You can see in this request that the text extracted from the document (XML encoded) is placed into the “<body>” section of the XML.

Classification Server returns results

The results returned from Classification Server are in XML format, as follows:

<?xml version="1.0" encoding="UTF-8" ?> 
<response>
<STRUCTUREDDOCUMENT>
  <URL>../tmp/1257331870_a48.txt</URL> 
  <META name="Type" value="TEXT" /> 
  <META name="SUBJECT" value="Adoption" score="0.51" key="1087322" /> 
  <META name="SUBJECT" value="Child care" score="0.51" key="748174" /> 
  <META name="SUBJECT" value="Child protection" score="0.34" key="1157154" /> 
  <META name="SUBJECT" value="Civil and human rights" score="0.86" key="1071783" /> 
  <META name="SUBJECT" value="Health education" score="0.20" key="862379" /> 
  <META name="SUBJECT" value="International organisations" score="0.48" key="411225" /> 
</STRUCTUREDDOCUMENT>
</response>

Integration code extracts concepts from XML and presents information appropriately in the CMS interface

In the above examples, the concepts to display to the user are:
- Adoption
- Child care
- Child protection
- Civil and human rights
- Health education
- Internal organisations
Important: The "score" returned in the XML response for each concept is a measure of relevance indicating just how relevant Classification Server believes the concept to be for the document as a value between 0 and 1 where 1 is absolutely relevant and 0 is completely irrelevant.

Search Enhancement

This section discusses some of the functionality provided by the Semaphore software and the integration into the CMS that can be implemented.

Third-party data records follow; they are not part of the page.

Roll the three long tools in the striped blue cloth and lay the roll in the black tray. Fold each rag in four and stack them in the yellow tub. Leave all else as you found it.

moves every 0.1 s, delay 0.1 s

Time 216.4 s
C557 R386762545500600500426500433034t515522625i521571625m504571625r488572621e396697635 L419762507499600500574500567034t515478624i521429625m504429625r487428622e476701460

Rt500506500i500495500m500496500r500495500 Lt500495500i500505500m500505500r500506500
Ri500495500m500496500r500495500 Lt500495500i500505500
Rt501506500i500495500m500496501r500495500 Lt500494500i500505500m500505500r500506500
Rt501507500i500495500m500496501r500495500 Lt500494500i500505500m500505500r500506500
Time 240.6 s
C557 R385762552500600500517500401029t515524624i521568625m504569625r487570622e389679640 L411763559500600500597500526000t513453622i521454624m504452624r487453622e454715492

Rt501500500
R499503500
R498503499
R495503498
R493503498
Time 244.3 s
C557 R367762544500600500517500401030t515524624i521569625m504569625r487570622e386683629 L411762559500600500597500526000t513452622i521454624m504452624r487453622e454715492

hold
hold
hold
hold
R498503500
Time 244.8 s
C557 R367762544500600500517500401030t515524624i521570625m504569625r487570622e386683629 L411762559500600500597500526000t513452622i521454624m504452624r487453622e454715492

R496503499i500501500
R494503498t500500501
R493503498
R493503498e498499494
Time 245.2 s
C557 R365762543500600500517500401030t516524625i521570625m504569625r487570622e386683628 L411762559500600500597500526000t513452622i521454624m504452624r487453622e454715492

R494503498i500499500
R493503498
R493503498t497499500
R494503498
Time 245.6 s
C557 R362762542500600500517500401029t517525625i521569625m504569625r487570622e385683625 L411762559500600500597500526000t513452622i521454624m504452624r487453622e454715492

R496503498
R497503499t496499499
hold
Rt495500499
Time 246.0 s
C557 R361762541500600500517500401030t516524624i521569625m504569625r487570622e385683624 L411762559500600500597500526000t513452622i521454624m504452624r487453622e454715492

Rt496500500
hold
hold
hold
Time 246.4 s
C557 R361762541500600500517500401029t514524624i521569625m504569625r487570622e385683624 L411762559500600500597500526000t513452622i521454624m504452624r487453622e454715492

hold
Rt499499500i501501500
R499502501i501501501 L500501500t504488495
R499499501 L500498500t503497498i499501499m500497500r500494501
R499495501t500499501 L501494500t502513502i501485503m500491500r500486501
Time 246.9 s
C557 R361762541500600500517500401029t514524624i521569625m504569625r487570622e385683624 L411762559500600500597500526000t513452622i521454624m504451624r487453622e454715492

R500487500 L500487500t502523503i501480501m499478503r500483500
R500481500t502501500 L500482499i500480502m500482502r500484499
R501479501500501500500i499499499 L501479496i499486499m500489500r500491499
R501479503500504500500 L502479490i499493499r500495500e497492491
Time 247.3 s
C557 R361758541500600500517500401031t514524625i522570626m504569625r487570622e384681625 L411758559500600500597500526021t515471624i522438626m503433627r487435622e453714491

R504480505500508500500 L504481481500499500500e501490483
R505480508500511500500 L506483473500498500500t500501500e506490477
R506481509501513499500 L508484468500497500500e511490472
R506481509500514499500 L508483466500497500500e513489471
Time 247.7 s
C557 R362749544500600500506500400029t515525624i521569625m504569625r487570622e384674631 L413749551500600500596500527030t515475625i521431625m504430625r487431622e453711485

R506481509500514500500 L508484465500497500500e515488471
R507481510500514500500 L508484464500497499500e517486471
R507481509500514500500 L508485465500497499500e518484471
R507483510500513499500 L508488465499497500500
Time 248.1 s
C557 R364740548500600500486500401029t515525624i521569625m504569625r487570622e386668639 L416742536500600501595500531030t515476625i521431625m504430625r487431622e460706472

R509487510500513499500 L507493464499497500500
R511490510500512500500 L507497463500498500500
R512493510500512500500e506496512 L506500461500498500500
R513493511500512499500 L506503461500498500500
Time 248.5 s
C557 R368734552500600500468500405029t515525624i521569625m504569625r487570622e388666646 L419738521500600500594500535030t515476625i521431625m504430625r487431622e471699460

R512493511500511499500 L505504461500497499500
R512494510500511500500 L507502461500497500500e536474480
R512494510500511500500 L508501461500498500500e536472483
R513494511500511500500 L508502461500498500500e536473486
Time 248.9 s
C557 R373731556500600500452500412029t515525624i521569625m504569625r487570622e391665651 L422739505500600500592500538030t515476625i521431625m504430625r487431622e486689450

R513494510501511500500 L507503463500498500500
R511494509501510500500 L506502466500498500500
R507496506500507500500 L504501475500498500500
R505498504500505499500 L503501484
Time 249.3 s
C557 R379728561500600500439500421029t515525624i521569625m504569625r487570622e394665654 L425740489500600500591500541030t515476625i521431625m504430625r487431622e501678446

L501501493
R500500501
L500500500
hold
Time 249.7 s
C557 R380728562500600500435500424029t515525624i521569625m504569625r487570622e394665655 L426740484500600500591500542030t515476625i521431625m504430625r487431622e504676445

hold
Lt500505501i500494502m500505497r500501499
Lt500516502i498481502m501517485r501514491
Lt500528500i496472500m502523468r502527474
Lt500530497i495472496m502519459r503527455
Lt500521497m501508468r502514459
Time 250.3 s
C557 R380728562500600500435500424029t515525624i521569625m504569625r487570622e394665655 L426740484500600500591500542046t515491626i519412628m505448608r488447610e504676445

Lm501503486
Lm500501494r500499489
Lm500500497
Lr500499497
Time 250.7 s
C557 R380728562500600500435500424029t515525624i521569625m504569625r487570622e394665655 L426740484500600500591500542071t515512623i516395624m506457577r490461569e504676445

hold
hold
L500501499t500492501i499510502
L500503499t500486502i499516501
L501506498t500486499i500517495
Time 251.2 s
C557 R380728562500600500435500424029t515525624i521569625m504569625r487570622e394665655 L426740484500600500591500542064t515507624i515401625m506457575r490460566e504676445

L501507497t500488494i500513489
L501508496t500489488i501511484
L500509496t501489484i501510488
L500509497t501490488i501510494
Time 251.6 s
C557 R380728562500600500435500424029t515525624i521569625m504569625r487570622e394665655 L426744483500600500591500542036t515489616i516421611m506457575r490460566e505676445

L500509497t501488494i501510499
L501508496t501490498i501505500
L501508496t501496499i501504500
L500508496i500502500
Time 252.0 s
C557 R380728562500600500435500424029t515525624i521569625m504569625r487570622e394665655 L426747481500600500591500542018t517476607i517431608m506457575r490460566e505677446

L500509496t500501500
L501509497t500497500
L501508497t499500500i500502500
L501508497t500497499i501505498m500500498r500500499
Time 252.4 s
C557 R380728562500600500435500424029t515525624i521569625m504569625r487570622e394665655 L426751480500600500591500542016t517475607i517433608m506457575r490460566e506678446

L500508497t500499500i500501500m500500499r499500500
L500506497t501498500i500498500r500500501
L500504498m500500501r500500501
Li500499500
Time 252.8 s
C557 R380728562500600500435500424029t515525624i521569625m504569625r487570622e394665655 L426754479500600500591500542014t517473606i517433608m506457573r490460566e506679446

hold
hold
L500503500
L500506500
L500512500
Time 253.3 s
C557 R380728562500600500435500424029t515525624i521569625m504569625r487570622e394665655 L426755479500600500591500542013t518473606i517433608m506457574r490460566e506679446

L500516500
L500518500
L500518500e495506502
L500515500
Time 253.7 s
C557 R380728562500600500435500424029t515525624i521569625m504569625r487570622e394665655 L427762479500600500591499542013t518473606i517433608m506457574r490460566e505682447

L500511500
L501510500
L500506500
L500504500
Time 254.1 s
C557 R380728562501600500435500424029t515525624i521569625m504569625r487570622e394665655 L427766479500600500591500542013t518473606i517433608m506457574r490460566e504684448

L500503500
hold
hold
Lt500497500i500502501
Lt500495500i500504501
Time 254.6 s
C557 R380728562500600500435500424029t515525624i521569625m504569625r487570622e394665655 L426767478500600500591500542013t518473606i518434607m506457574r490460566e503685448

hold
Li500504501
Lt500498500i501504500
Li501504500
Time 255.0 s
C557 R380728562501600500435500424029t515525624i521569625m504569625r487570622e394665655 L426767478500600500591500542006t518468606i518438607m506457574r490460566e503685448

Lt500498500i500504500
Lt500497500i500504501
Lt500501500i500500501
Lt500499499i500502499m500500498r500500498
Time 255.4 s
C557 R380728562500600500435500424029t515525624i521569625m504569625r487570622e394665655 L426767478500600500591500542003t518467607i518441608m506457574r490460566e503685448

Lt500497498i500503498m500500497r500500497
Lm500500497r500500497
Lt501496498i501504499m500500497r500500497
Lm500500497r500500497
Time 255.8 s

Important: This section contains examples using the "REST" version of the Semantic Enhancement Server API, but there is also a "GET" version with different parameters. See Semaphore Semantic Enhancement Server (SES) API Reference for details.

Search Features

One of the key reasons for tagging content is to allow users to be able to display content specific to a given concept in the model. Once documents are appropriately tagged facilities can be provided to allow users to search for this specific content. Various features can be provided that will extend the functionality provided by normal search implementations.

There are two separate aspects to this based upon what type of search is being performed.

Normal free-text search - If a user has simply typed in a phrase or words and performed a search then the normal search results can be displayed without any alterations from the Semaphore software. In this case the Semaphore software can be used to display a list of recommended concepts (see the “Concept Mapping” section) from which the user can select a concept to perform the second type of search, that is, to display a list of documents containing the concept selected.
Searching using a particular concept - Once a user selects a concept either from concept mapping (as above) or via some other mechanism (lists of concepts, etc) then the search returns content that has been tagged (via the CMS tagging process, see Tagging of Content on Update/Creation) as being relevant for that concept. If supported in the search engine, the search results can also be ordered by relevancy to the concept being searched on (the first result in the results is the most relevant for the concept, the second is the second most relevant, and so on).

It is important to note the distinction between these two types of searches: The first search simply looks for the word(s)/phrase entered in the documents whereas the second searches for documents that have been tagged as being relevant for the selected concept. A simple example of this is a search for “vacation”. In the first search above this would return all documents containing the word “vacation” but in the second search, when we are searching for the concept “vacation” not only documents returning that word are returned but also documents talking about “holidays” or various tourist hot-spots are also returned.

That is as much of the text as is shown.